Our feet make hollow pounding sounds as we run up the steps to the ride, and I throw open the door to one of the cars while Benjamin pries the cover off the control panel and roots around inside. I keep my eyes on the rows of shining booths and tents, sure that someone is going to burst out of the line and find us at any minute. Finally Benjamin pulls out a small box and jumps into the car with me.

He wrenches an antenna up, flips a silver switch, and presses a green button. The world grows smaller as we drift up, and the whole time I find myself praying that no one sees the lights of the Ferris wheel moving in a slow circle against the blue-black of the sky.

When we’re almost at the top, Benjamin punches a red button, and the wheel slows, stopping just past the apex. The car rocks gently with dying momentum. The night is breezy, but nowhere near as windy as the night I’d been up here with Sidney.

Sidney.

Unbidden, I am reminded of his bright grin, of the cocky way he had tipped back his hat to look at me under the moonlight. I hunt the grounds to find the top of the haunted house. I see the line of winding taillights of cars trying to escape the horror they’d seen, and a flicker of orange, more like a fire than the electric glow of a game. Dark shadows cluster here and there; a group around Happy’s trailer, and lingering by the spot where Sidney died. A soft, dry rasp escapes my throat.

Ben slides an arm around my shoulders, rubbing small, soothing circles onto my back. “It’s okay.” His voice is distant, and I can tell that he’s on the lookout, too. But for the moment, we seem to be safe. “Emma,” he says, an odd wobble in his voice, “I need to tell you something.”

His cheeks are ruddy from running, and the wind has rumpled his hair into seventy different angles. His eyes are too bright, wide like baby moons, and even after everything that’s happened, he wears a lopsided sort of grin.

I have a terrible, terrible thought.

“Where were you earlier?” I ask.

“Doesn’t matter.” He steals another furtive glance toward the carnival and I do the same. At the edge of the tents are two figures. I freeze.

But Benjamin doesn’t see them.

“Emma, I know you’re nervous about breaking the curse, but—”

I whip around to face him again. It all clicks. His stumbling over nothing. The happy, sloppy smile.
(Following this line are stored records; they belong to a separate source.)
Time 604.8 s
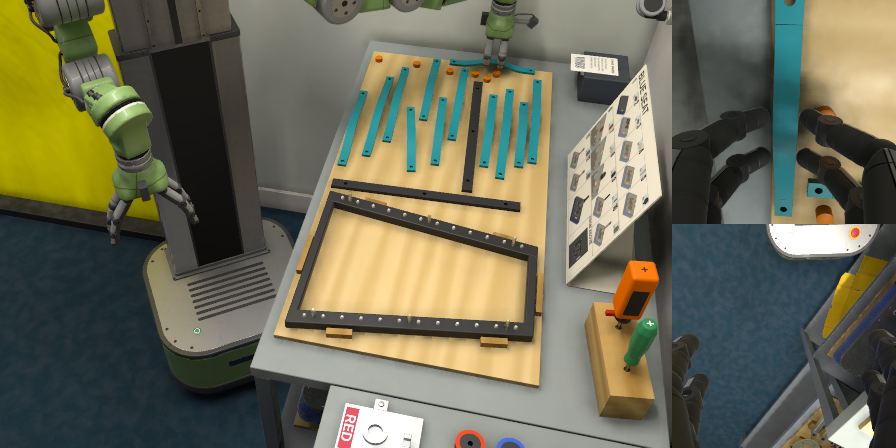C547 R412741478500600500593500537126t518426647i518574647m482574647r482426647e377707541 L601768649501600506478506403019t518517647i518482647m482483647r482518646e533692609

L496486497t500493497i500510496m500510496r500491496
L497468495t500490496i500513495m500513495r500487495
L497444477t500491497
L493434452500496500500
And the only, only reason he’d bring up the curse now, after all that happened.

No.

If I could still feel, his skin would be hot to the touch. If I could smell, the scent of flowers and alcohol would be all around me. If I asked him, he’d tell me his mouth feels as though it’s lined with flower petals.

“You didn’t.”

“I did.” His eyes are unflinching. “I love you, Emma.”

I want him and everything he’s offering. But can I watch him almost die?
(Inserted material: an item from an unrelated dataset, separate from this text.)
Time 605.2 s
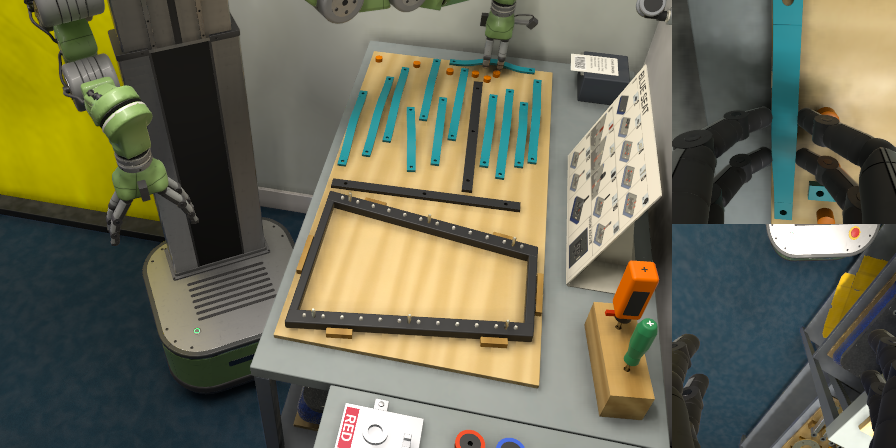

I turn away, and that’s when I see the two dark shadows peel away from the alley and start walking toward the Ferris wheel.

“Benjamin,” I say, gripping onto his arm.
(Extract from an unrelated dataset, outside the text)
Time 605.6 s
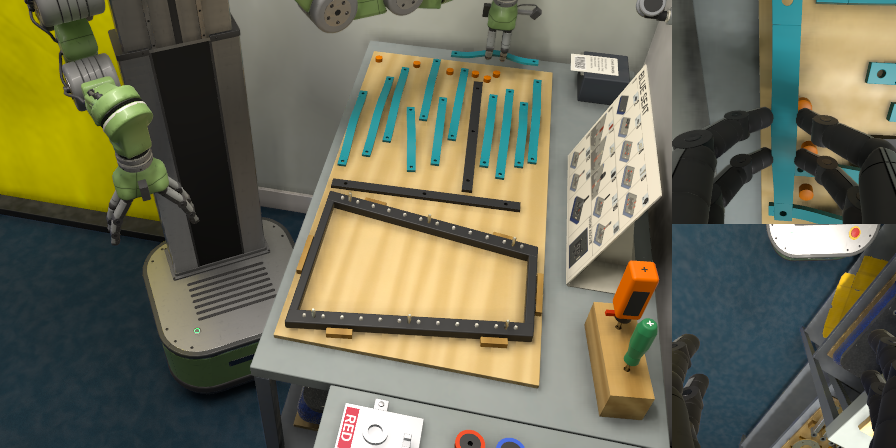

“It’s going to work, I promise. We’ll follow Katarina’s instructions and the curse will break. I’ve drunk the wine. You know my true name, but just in case you need all of it, my name is Benjamin James Singer.”

He moves across the small space that separates us and kisses me.

His mouth is soft and insistent, and one hand reaches up to cradle my cheek. He’s not just warm, he’s a fire, and I want to bask in his glow. My eyes flutter closed, and for a brief second, everything is okay because I am with him. When he pulls away, the heat of him lingers. The night is alive with colors that hadn’t been there seconds before. A thready pulse of life throbs in the center of my chest, my hands and arms trembling with it.

“Kiss me when you get down there, Em,” he says, pressing something hard and cold into my hands.

And then he throws himself from the car.

“No!” I lean over the edge, dropping whatever it was Ben gave me as I grip the side of the car tight. Ben seems to fall forever, his golden hair rippling in the rush of air. I can’t look. There’s a terrible crunch and a scream of pain, followed by the sound of splintering wood.

Far, far below me Benjamin lies like a broken doll in the dust, his legs splayed out at an angle that’s all kinds of wrong. Blood trickles from the side of his mouth, the mouth that had been kissing mine moments before.

And in the dirt beside him are the broken remnants of a remote control.